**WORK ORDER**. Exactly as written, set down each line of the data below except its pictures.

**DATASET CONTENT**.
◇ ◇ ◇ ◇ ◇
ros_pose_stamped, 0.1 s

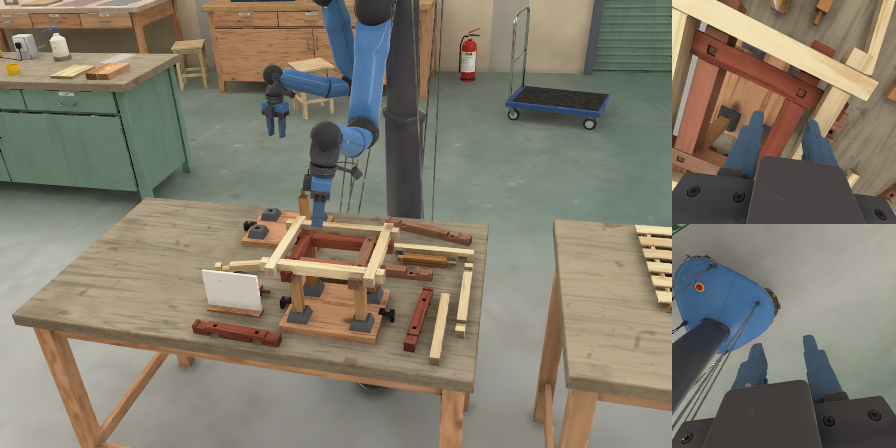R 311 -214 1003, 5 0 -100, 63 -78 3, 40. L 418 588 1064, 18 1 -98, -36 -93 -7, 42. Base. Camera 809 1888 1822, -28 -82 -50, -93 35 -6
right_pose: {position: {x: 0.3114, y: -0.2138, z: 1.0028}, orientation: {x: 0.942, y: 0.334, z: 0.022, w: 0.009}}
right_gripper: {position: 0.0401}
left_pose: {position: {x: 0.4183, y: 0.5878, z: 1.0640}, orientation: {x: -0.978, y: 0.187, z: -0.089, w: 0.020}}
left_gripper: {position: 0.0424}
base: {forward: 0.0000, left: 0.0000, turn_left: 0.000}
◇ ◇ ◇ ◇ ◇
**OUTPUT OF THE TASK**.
ros_pose_stamped, 0.1 s

R 311 -214 1003, 5 0 -100, 63 -78 3, 40. L 418 588 1064, 18 1 -98, -36 -93 -7, 42. Base. Camera 809 1888 1822, -28 -82 -50, -93 35 -6
right_pose: {position: {x: 0.3114, y: -0.2138, z: 1.0028}, orientation: {x: 0.942, y: 0.334, z: 0.022, w: 0.009}}
right_gripper: {position: 0.0401}
left_pose: {position: {x: 0.4183, y: 0.5878, z: 1.0640}, orientation: {x: -0.978, y: 0.187, z: -0.089, w: 0.020}}
left_gripper: {position: 0.0424}
base: {forward: 0.0000, left: 0.0000, turn_left: 0.000}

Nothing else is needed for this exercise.